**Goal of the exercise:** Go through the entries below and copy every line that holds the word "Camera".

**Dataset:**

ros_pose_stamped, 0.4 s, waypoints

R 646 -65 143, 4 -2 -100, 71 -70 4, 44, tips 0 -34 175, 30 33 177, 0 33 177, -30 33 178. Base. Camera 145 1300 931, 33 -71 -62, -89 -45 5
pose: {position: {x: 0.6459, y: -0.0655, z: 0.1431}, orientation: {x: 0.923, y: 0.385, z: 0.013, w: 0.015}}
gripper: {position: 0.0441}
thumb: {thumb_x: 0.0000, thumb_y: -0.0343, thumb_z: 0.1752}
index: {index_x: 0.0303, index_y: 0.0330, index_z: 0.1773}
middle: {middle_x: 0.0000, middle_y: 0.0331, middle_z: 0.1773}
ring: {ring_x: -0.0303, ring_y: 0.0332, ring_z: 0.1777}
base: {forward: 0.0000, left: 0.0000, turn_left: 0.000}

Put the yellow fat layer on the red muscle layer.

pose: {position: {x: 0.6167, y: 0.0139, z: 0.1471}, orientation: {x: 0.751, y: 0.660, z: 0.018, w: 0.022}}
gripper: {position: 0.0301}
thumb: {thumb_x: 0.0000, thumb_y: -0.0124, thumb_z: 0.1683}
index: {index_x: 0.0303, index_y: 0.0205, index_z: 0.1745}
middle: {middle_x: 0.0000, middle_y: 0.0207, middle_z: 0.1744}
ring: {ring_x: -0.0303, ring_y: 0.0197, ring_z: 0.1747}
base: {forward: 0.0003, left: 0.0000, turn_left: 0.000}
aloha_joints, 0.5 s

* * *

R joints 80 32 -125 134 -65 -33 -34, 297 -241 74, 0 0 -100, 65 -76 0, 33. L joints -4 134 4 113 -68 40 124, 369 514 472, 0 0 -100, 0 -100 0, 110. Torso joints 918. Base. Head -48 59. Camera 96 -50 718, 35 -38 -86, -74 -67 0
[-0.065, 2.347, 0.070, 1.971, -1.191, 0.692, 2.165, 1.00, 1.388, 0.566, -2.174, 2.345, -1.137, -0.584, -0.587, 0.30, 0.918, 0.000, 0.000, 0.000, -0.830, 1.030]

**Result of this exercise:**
R 646 -65 143, 4 -2 -100, 71 -70 4, 44, tips 0 -34 175, 30 33 177, 0 33 177, -30 33 178. Base. Camera 145 1300 931, 33 -71 -62, -89 -45 5
R joints 80 32 -125 134 -65 -33 -34, 297 -241 74, 0 0 -100, 65 -76 0, 33. L joints -4 134 4 113 -68 40 124, 369 514 472, 0 0 -100, 0 -100 0, 110. Torso joints 918. Base. Head -48 59. Camera 96 -50 718, 35 -38 -86, -74 -67 0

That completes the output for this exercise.